The Yield Gap is a term that is used in investments and agriculture. It is a method of comparing the performances of shares and bonds – it is the average **yield on shares minus the average yield on bonds. The yield gap, in agriculture, is the difference between yield potential and average farmers’ yield over a specified area and period.
** Yield = the amount of money that an investment generates in percentage terms, in cash.
This disparity not only reflects variances in agronomic practices but also the varying degrees of access to agricultural technology and resources across different regions.
The first half of this article focuses on the term when it is used in the world of business and finance, while the second half contains data on its meaning in agriculture.
The yield gap is the difference between the yield on government bonds – specifically long-term ones – and the dividend yield – the yield on shares – at any given time.

Yield gap – markets
The yield gap is only used when looking at bonds and shares in the same market – when you are comparing the difference between the average dividend and bond yields.
It is a useful measure of a stock market’s valuation, and can also indicate whether a market is under- or over-valued. Abnormal yield gaps can be justified by greater or smaller growth expectations.
Yield gap – agriculture
The yield gap is the difference between a current farm’s crop yield and what it could potentially yield if it were well run and had the proper technology.
Yield gap is used to describe the huge gulf between the crop yields of the world’s most productive farmers and the least successful ones.
For example, American farmers typically grow up to five times as much corn per acre as their counterparts do in Africa.
In a New York Times blog, ‘Can the Yield Gap be Closed – Sustainably?’ – Justin Gillis quoted experts who said that closing the yield gap is crucial if we want to feed the world over the long term.

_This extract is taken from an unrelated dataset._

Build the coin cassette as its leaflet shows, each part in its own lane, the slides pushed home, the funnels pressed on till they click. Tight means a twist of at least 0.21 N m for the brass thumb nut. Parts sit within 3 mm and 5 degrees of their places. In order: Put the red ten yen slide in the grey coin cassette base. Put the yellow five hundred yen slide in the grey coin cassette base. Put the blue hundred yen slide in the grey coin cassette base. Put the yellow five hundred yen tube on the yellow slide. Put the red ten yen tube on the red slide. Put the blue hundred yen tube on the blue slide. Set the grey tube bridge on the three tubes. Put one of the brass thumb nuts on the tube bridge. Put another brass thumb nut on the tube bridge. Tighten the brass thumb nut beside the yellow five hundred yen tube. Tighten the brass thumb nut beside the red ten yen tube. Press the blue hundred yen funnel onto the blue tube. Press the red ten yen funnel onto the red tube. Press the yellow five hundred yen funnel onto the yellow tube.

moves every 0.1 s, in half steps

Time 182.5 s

Regarding how to close the yield gap, Mr. Gillis wrote:
“And there is no technological mystery about how to do it: the strategy of using high-yielding modern crop varieties and nitrogen fertilizer has already been proven, in the Green Revolution, to raise output for farmers.”
“But getting these tools into the hands of poor smallholder farmers requires both political leadership and large public investment.”
China has managed to transform itself from a famine-plagued nation to one that today is able to feed itself. India and Pakistan, to a significant extent, have also managed to make the transition.
The vast majority of African governments, however, have failed – partly because of poor leadership and a chronic lack of funds.
Indicators Report has the following definition for yield gap:
“Actual yields relative to the yield that can be achieved under good management conditions, taking into account climate and the sustainable use of water (i.e. water-limited yield potential).”
Indicator Report says that nations should aim for the majority of their farms to achieve at least eighty percent of the attainable water-limited yield potential. In order to achieve this – on a sustainable basis – governments need to implement the right policy and technology road-maps.
Advancements in precision agriculture and data analytics are showing promise in narrowing the yield gap by enabling farmers to optimize inputs and increase efficiency.